The site info object contains metadata about the whole wiki and its namespaces.

  • 1 byte object kind: 0x21
  • short string name of the dump (e.g. enwiki)
  • short string timestamp of the dump
  • short string XML language code (e.g. en for English or cs for Czech)
  • short string site name
  • short string base URL
  • short string “generator”: the version of MediaWiki used
  • 1 byte site case:
    • 0x01 for first letter
    • 0x02 for case sensitive
  • map of namespaces
    • the key is signed 2-byte integer namespace id
    • the value is a pair of case (see above) and short string namespace name

Index[edit]

The file currently contains 5 indexes:

  • page id index maps 4 byte page ids to 6 byte offsets of the corresponding page object
  • revision id index maps 4 byte revision ids to 6 byte offsets of the corresponding revision object
  • text group id index maps 4 byte text group ids to 6 byte offsets of the corresponding text group object
  • model format index maps 1 byte synthetic id to a pair of short strings representing model and format
    • this index is used to save space; using it, a revision's model and format can be represented as a single byte
  • free space index maps 6 byte offsets of free space blocks to their 4 byte lengths

The index is saved as a B-tree,[1] with leaf nodes on the last level and inner nodes on levels above.

A leaf node is saved as:

  • 1 byte object kind: 0x01
  • map of keys to values

An inner node is saved as:

  • 1 byte object kind: 0x02
  • 2 bytes count (n)
  • n keys
  • (n + 1) 6 byte offsets to child nodes

Page[edit]

The page object describes a single page and references its revisions. It is saved as:

  • 1 byte object kind: 0x11
  • 4 bytes page id
  • 2 bytes namespace id
  • short string page title
  • short string redirect target; if it's empty, page is not a redirect
  • list of 4 byte ids of revisions of this page

Revision[edit]

The revision object describes a revision of a page. It is saved as:

  • 1 byte object kind: 0x12
  • 4 bytes revision id
  • 1 byte flags (the right values are ORed together)
    • 0x01: minor edit
    • 0x02: the model of this revision is wikitext, the format is text/x-wiki
      • this is a special value to save additional byte for the most common model & format
    • 0x04: the contributor for this revision is not an IP-address anonymous user
    • 0x08: the contributor is an IPv4 anonymous user
    • 0x10: the contributor is an IPv6 anonymous user
    • 0x20: the text of this revision was deleted
    • 0x40: the comment of this revision was deleted
    • 0x80: the contributor of this revision was deleted
  • 4 byte id of the parent revision
  • 4 byte timestamp of the revision
  • if the “contributor was deleted” flag is not set:
    • embedded object describing the user who made this revision
  • if the “comment was deleted” flag is not set:
    • short string comment
  • if the “model & format is wikitext” flag is not set:
    • 1 byte id of model & format of this revision
  • if the “text was deleted” flag is not set:
    • 20 bytes (little endian) SHA-1 of the revision
    • if this is a pages dump (with text):
      • 4 bytes id of the text group that contains the text for this revisions
      • 1 byte index into the the text group of the text of this revision
    • else (a stub dump):
      • 4 byte revision text length

Text group[edit]

A text group contains a group of revision texts compressed together to achieve better compression.

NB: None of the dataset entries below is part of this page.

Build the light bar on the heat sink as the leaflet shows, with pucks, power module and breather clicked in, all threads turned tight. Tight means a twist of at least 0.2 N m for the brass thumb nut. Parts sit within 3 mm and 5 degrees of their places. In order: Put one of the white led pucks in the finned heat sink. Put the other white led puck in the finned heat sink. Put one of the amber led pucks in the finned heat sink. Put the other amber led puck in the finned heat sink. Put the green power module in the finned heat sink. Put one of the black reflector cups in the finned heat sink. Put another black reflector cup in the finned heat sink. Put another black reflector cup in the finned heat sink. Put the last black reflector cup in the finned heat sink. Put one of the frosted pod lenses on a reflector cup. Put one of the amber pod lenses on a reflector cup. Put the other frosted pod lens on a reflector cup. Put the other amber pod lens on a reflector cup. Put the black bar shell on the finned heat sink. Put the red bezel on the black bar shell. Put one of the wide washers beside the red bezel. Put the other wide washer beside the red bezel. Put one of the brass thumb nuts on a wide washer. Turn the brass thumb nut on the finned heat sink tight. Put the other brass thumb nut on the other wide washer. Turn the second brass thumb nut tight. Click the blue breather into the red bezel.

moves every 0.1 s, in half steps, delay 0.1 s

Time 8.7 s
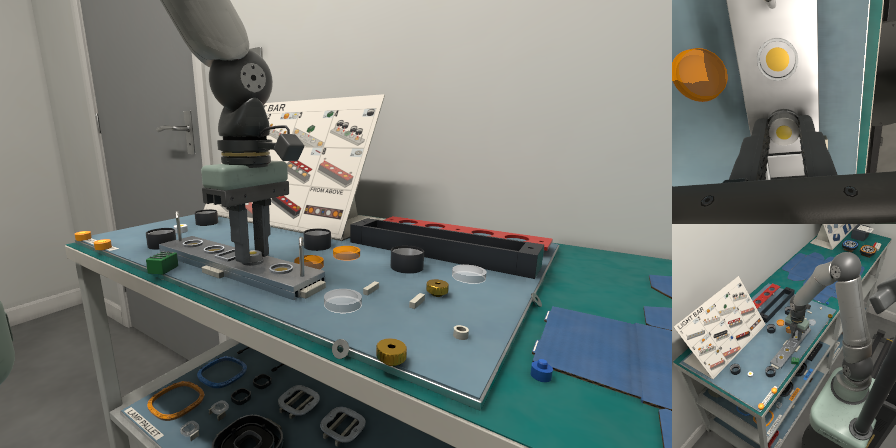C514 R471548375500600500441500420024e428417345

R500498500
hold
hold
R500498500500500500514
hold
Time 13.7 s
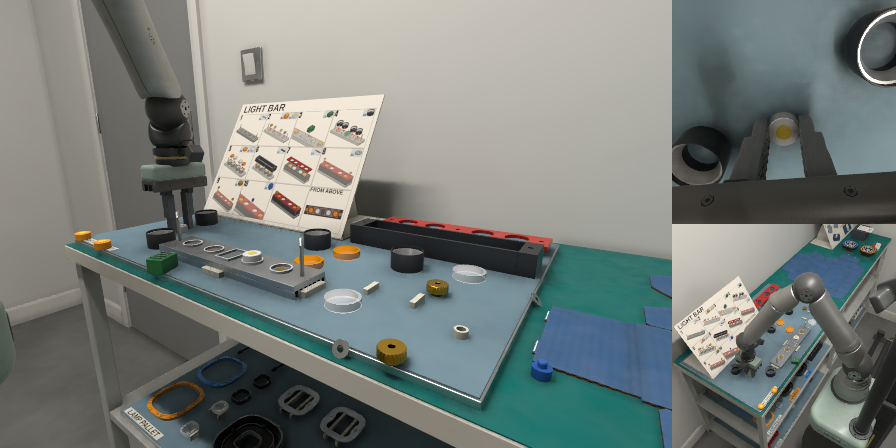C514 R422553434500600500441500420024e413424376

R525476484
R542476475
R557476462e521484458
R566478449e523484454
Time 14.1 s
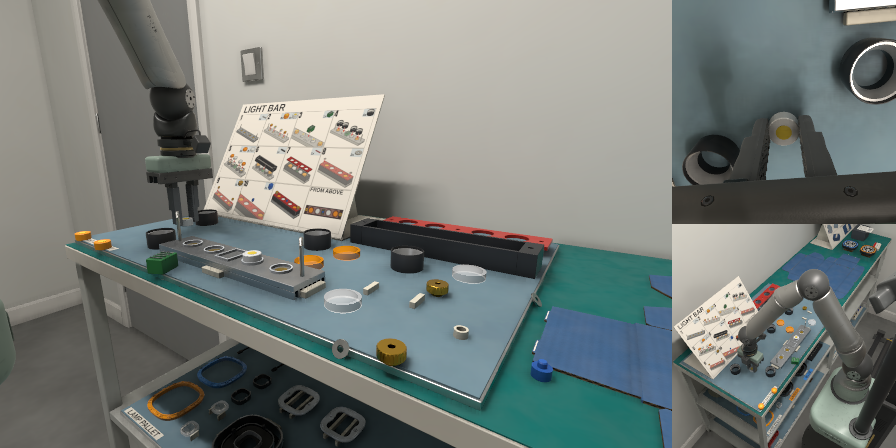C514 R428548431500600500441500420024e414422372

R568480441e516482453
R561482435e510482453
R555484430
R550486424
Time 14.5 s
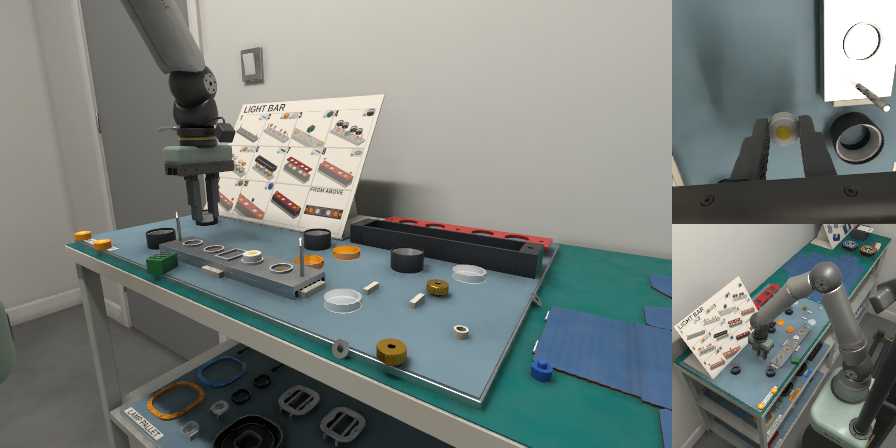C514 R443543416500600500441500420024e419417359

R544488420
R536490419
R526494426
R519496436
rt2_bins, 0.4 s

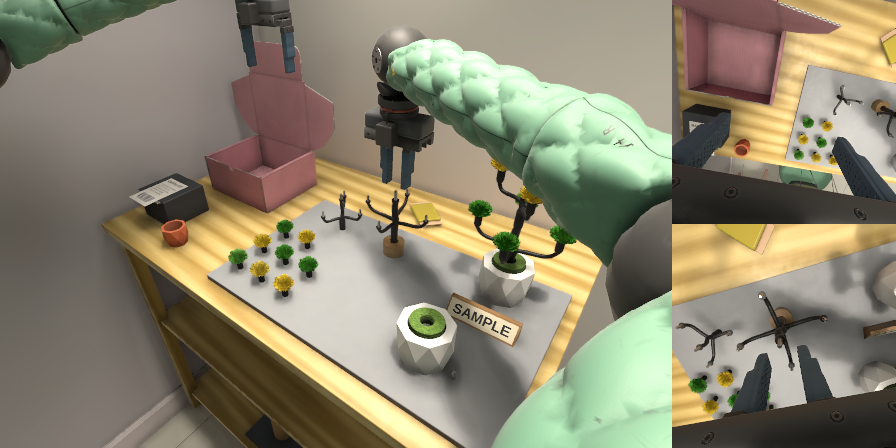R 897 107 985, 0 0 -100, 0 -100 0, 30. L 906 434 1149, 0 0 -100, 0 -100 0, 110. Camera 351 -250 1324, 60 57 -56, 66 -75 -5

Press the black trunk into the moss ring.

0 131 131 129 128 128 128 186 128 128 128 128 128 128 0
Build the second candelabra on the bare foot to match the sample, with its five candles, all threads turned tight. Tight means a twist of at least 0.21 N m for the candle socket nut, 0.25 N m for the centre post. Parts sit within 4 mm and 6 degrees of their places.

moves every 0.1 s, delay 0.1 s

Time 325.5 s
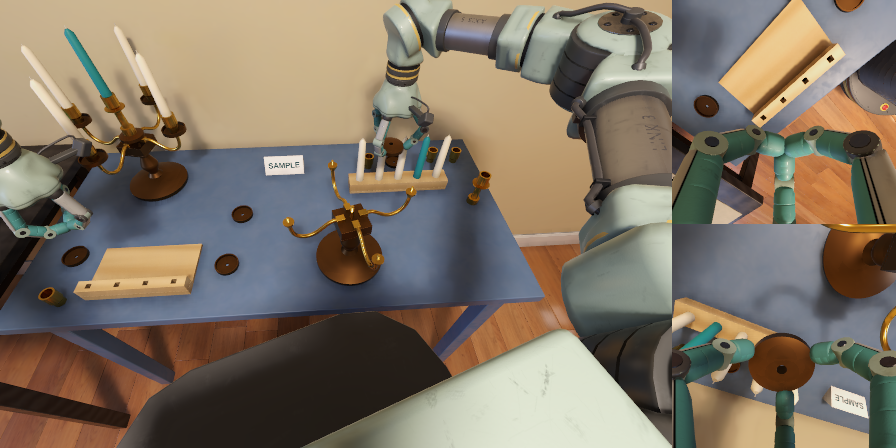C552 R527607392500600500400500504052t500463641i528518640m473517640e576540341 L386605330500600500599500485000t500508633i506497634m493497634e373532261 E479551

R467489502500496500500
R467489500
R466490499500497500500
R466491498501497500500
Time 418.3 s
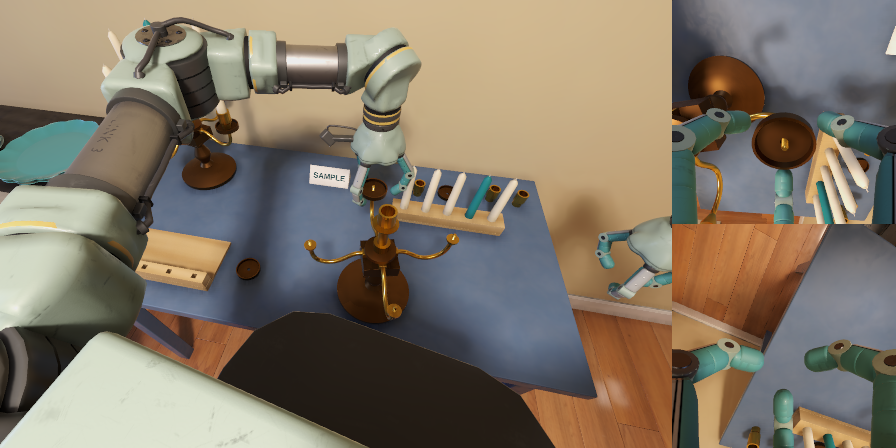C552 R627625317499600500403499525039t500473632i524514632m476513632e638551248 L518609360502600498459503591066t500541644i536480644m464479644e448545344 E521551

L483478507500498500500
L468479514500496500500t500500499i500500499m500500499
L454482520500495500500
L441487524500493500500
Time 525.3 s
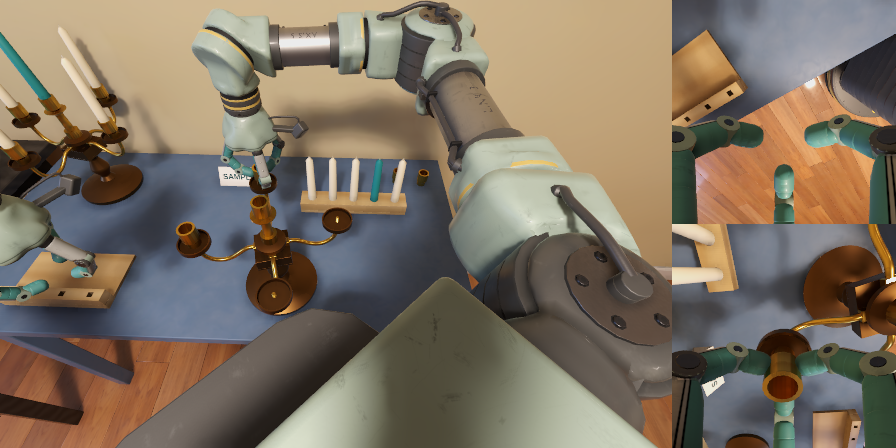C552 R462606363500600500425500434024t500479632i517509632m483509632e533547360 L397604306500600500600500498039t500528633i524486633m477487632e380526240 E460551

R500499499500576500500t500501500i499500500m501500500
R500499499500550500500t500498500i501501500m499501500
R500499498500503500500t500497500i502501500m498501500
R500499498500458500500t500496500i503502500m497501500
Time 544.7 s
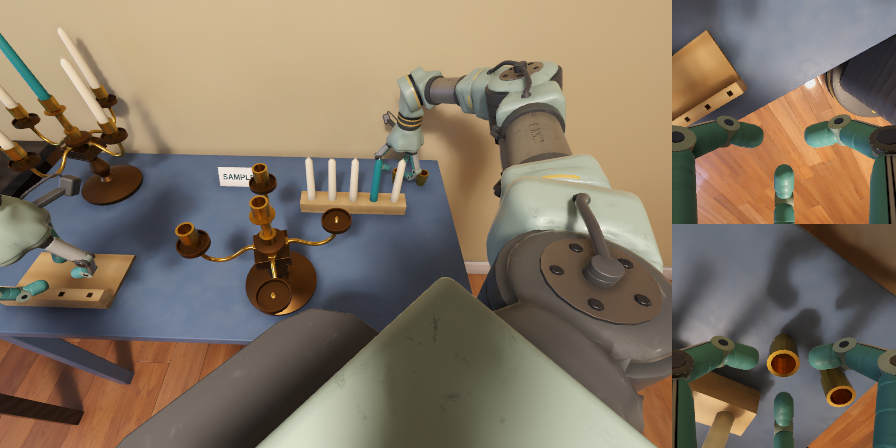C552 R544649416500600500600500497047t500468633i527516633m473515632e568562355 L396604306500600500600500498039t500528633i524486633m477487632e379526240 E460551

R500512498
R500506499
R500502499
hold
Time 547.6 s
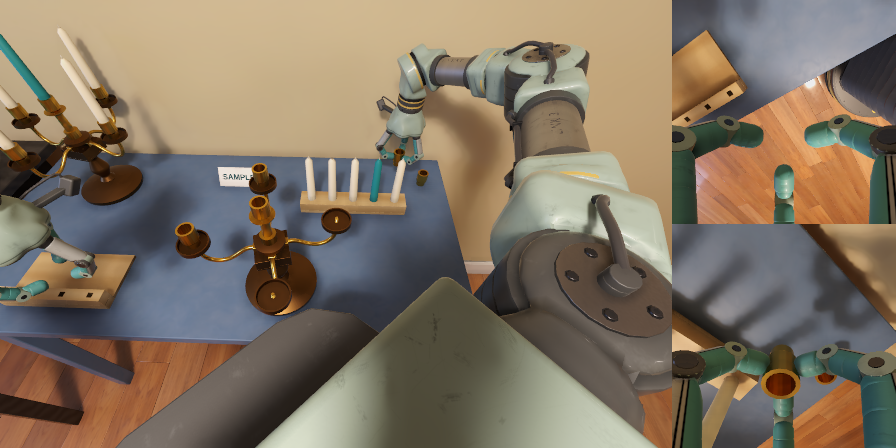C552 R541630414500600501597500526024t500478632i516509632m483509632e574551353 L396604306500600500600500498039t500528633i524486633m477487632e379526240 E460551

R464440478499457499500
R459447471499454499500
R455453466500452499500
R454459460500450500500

For saving, the texts are concatenated together using the null character ('\0') as delimiter. If a text is deleted from the group, it is replaced by UTF-8 encoded U+FFFF Unicode Noncharacter.

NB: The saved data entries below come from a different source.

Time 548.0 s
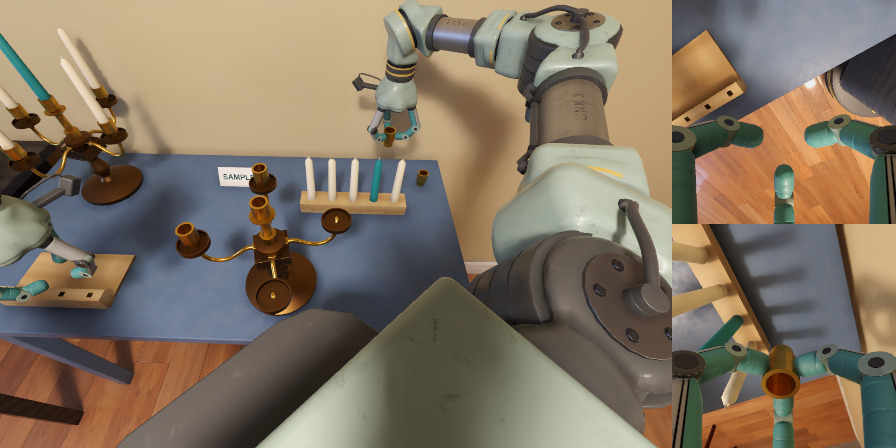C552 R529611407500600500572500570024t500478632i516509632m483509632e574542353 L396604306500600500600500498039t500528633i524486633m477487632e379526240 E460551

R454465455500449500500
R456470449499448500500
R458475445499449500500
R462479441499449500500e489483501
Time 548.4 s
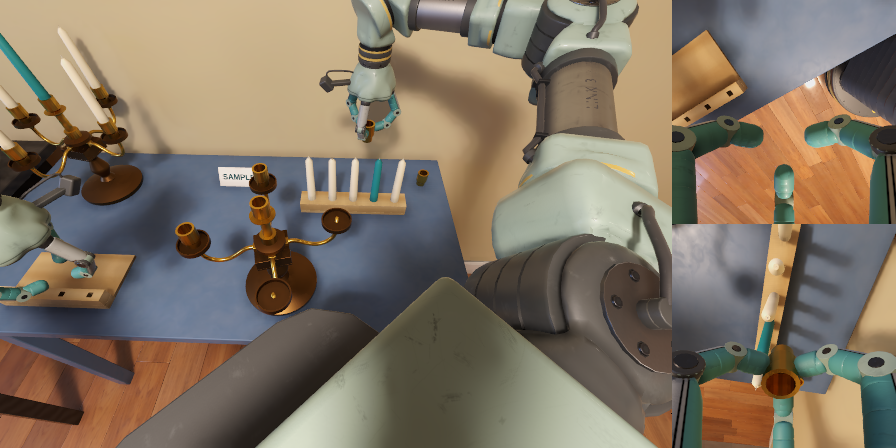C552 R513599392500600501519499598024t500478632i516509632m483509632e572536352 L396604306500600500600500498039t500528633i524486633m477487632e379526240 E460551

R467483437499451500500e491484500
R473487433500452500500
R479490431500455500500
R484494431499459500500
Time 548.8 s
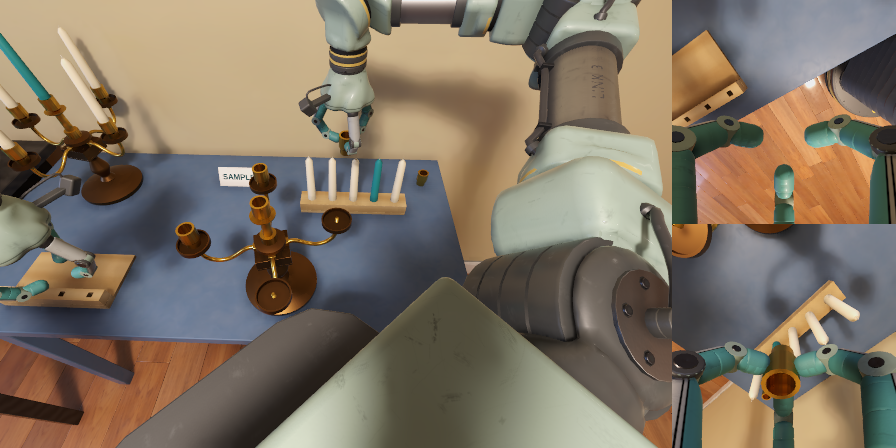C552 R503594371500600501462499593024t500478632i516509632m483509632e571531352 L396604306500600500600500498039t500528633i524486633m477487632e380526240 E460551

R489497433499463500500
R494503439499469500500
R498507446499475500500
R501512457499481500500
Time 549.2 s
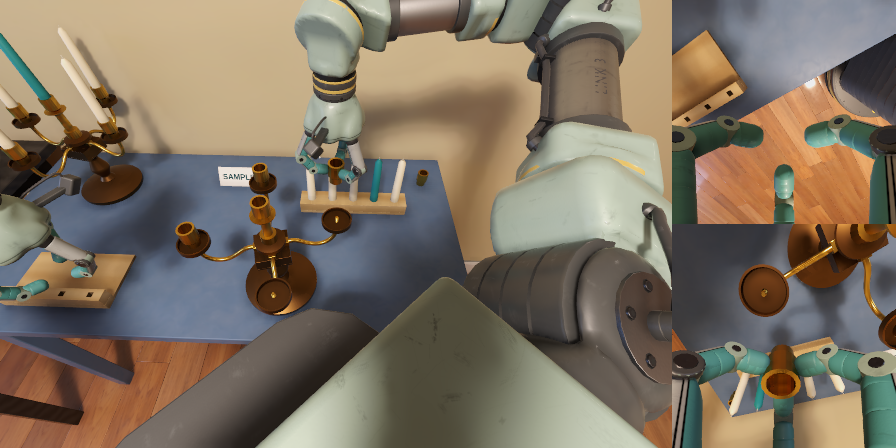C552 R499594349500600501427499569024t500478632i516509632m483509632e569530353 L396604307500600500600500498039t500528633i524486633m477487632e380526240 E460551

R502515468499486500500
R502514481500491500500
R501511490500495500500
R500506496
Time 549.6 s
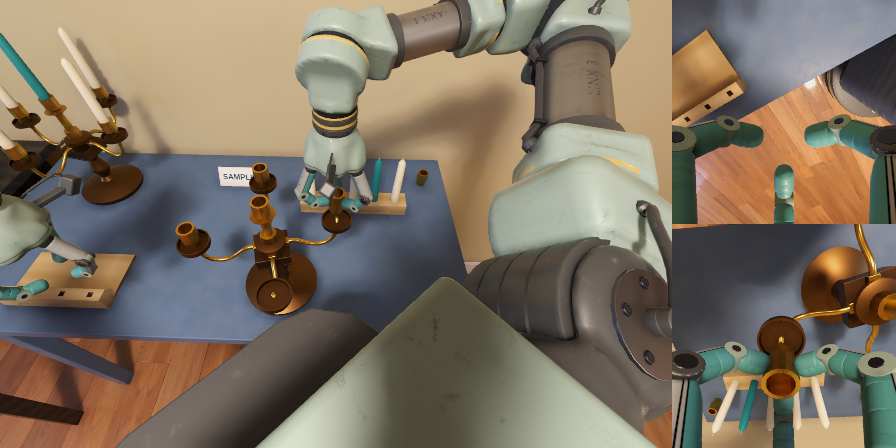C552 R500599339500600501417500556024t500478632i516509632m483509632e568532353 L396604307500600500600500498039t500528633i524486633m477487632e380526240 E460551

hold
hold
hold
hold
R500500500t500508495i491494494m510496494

Specific texts from the group are accessed by a 1-byte index (which means a group can contain at most 256 texts).

A text group is saved as:

  • 1 byte object kind: 0x31
  • long string LZMA-compressed string containing the texts from the group (see above for details)

User[edit]

The contributor who made a revision can be saved in one of three possible formats.

For anonymous IPv4 editors:

  • 4 byte integer of the IP address

For anonymous IPv6 editors:

  • 16 bytes of the IP address

For other editors (including normal logged-in editors, historical anomalies, …):

  • 4 byte integer user id (can be 0)
  • short string user name

Notes[edit]

  1. Technically, it's not a B-tree, because it doesn't follow the rules of a B-tree when it comes to deletion.